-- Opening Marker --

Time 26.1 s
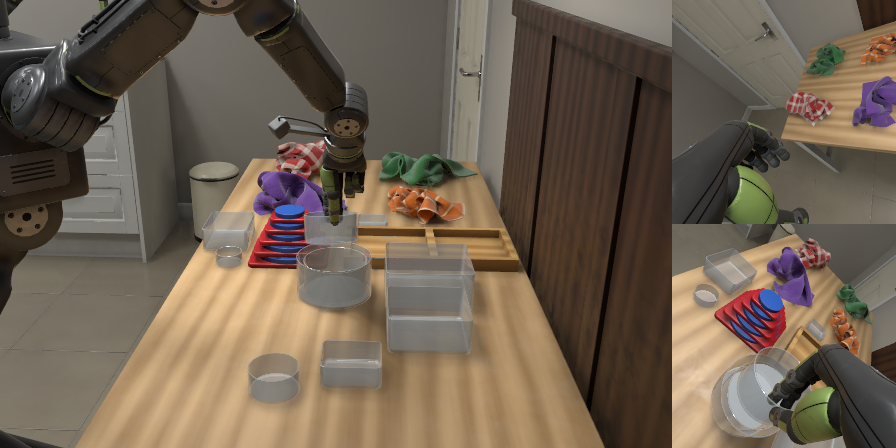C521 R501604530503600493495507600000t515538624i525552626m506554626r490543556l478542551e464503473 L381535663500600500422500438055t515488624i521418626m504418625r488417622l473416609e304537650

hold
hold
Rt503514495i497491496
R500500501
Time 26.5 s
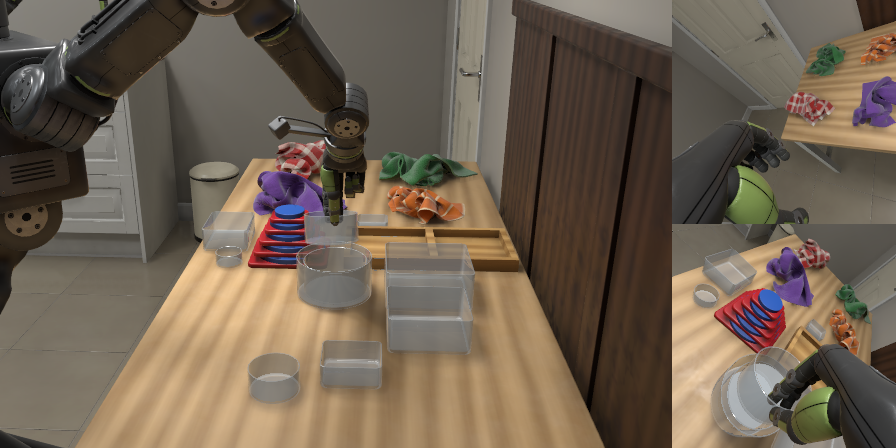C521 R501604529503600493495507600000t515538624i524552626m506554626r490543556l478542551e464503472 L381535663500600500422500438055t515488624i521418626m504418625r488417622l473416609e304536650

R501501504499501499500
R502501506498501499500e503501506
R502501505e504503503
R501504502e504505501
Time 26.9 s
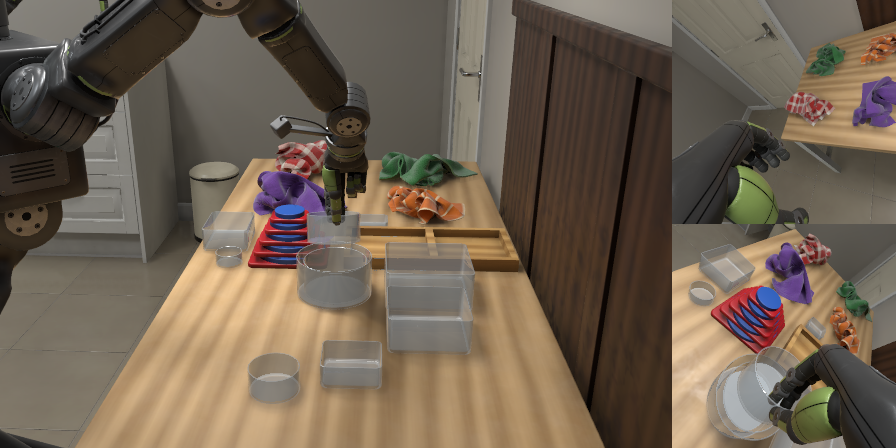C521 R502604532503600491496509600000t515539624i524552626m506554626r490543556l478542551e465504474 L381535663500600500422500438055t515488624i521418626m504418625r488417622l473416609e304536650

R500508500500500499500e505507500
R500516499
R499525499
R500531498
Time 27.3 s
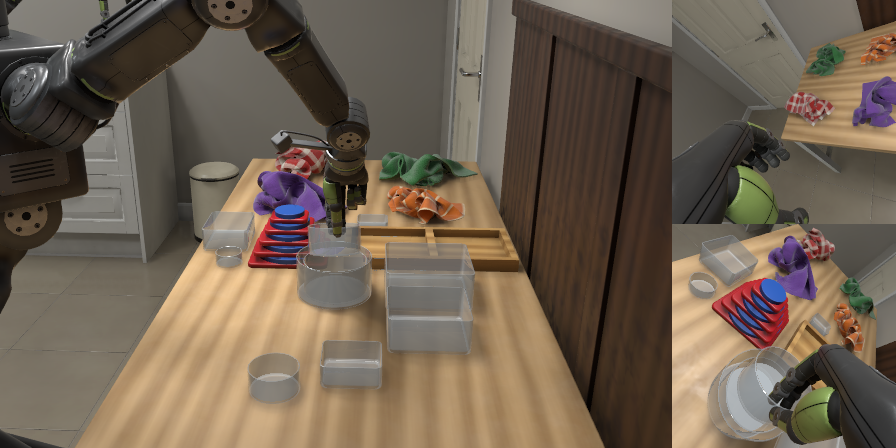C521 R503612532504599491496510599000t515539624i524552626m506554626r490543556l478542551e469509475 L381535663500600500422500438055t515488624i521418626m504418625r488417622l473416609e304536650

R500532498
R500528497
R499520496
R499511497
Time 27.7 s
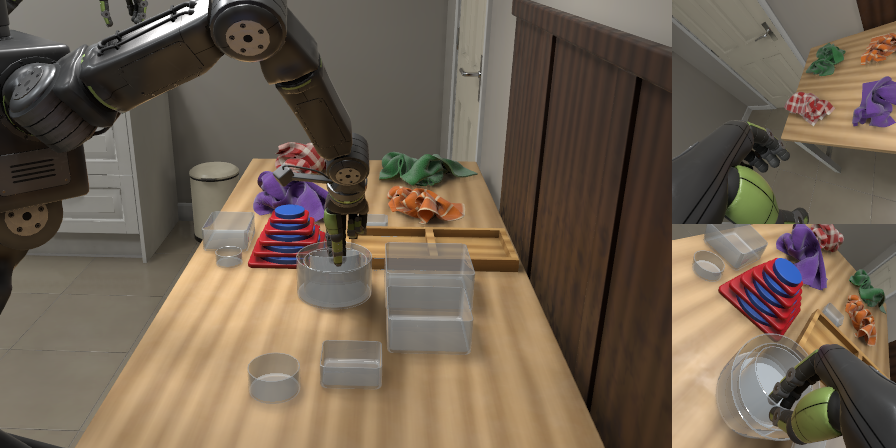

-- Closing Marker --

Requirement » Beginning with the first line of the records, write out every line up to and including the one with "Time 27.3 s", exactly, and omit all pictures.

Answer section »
Time 26.1 s
C521 R501604530503600493495507600000t515538624i525552626m506554626r490543556l478542551e464503473 L381535663500600500422500438055t515488624i521418626m504418625r488417622l473416609e304537650

hold
hold
Rt503514495i497491496
R500500501
Time 26.5 s
C521 R501604529503600493495507600000t515538624i524552626m506554626r490543556l478542551e464503472 L381535663500600500422500438055t515488624i521418626m504418625r488417622l473416609e304536650

R501501504499501499500
R502501506498501499500e503501506
R502501505e504503503
R501504502e504505501
Time 26.9 s
C521 R502604532503600491496509600000t515539624i524552626m506554626r490543556l478542551e465504474 L381535663500600500422500438055t515488624i521418626m504418625r488417622l473416609e304536650

R500508500500500499500e505507500
R500516499
R499525499
R500531498
Time 27.3 s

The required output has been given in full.